La Unión de Consumidores (UCE) ha advertido a la familias que la situación económica actual exige «un reajuste» en sus cuentas y para ello aconseja adelantar las compras, sobre todo las de comestibles. Y es que está claro que los precios suben conforme se acercan las fechas navideñas. Comprar con tiempo permite comparar precios y calidades.
La UCE también aconseja para controlar el gasto que se haga una lista cerrada de las necesidades de compra, teniendo en cuenta las posibilidades económicas.

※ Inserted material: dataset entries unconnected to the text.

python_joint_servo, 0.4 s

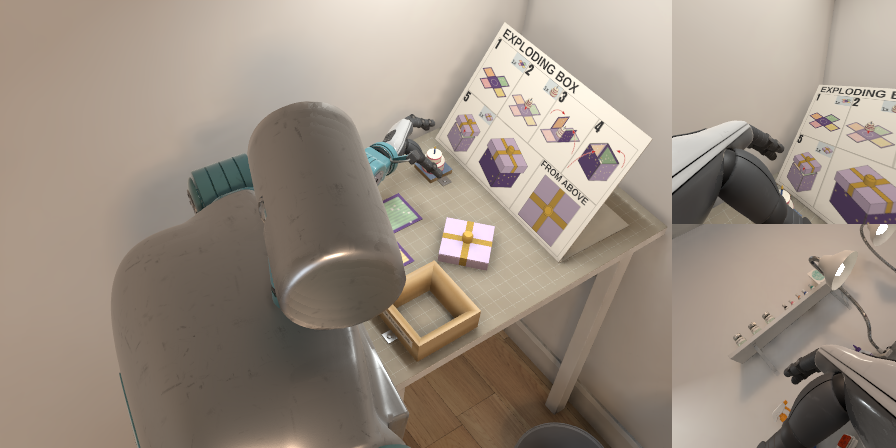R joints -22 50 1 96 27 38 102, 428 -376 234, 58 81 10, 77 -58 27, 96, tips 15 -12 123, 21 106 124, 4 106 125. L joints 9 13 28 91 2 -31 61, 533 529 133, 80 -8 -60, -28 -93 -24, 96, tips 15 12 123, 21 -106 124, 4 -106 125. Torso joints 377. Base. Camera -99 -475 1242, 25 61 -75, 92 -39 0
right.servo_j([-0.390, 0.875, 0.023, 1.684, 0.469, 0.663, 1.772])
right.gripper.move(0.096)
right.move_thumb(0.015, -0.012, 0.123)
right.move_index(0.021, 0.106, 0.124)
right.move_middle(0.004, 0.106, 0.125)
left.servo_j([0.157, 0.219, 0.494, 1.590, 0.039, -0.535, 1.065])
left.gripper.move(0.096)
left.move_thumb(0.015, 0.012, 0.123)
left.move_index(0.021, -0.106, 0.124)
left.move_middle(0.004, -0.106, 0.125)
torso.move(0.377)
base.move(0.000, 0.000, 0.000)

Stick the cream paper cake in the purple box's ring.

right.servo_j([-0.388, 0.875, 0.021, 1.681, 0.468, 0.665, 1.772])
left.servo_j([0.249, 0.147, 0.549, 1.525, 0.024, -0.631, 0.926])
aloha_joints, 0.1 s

Además, estudiar los precios de las diferentes tiendas y comparar puede llevar a ahorros superiores al 30%. También es importante, sobre todo al adelantar las comprar, que se guarde el comprobante de la compra, con el fin de poder reclamar si fuera necesario.
La UCE aconseja al consumidor que compruebe las fechas de caducidad de los productos, sus ingredientes, registros sanitarios y procedencia, abogando por las marcas blancas y los productos sustitutivos.
En cuanto a los juguetes, hay que tener siempre en cuenta que sean adecuados a la edad del niño y siempre con el distintivo CE.
Quien asista a cotillones, debe comprobar que los organizadores cuentan con la autorización pertinente e informarse de todo lo que va incluido en el precio de la entrada para que luego no haya sorpresas.
La UCE ha diseñado una completa campaña, que se desarrollará durante los meses de diciembre y enero, en la que se incluyen recomendaciones básicas que el consumidor debe tener en cuenta durante el periodo navideño. También se hablará sobre el consumo responsable, intentando dar consejos y recomendaciones con la finalidad de ayudar a las familias a paliar los efectos de la situación económica que vivimos en la actualidad. La campaña, según ha informado la UCE en un comunicado, se realizará en los diferentes medios de comunicación de la región y analizará los temas que mayor preocupación generan en el consumidor en estas fechas como el estado de los precios, alimentación, juguetes o gastos en ocio y fiestas.
La UCE considera que este año las familias se enfrentan a los gastos extraordinarios en un escenario bien distinto del disfrutado hasta ahora, determinado por el aumento del desempleo y la caída en los indicadores de confianza de los consumidores. La crisis económica ha frenado el consumo y eso implicará que los ciudadanos sean más previsores a la hora de afrontar sus compras de Navidad. Se gastará menos, se reducirán las reuniones sociales y se evitarán los impulsos.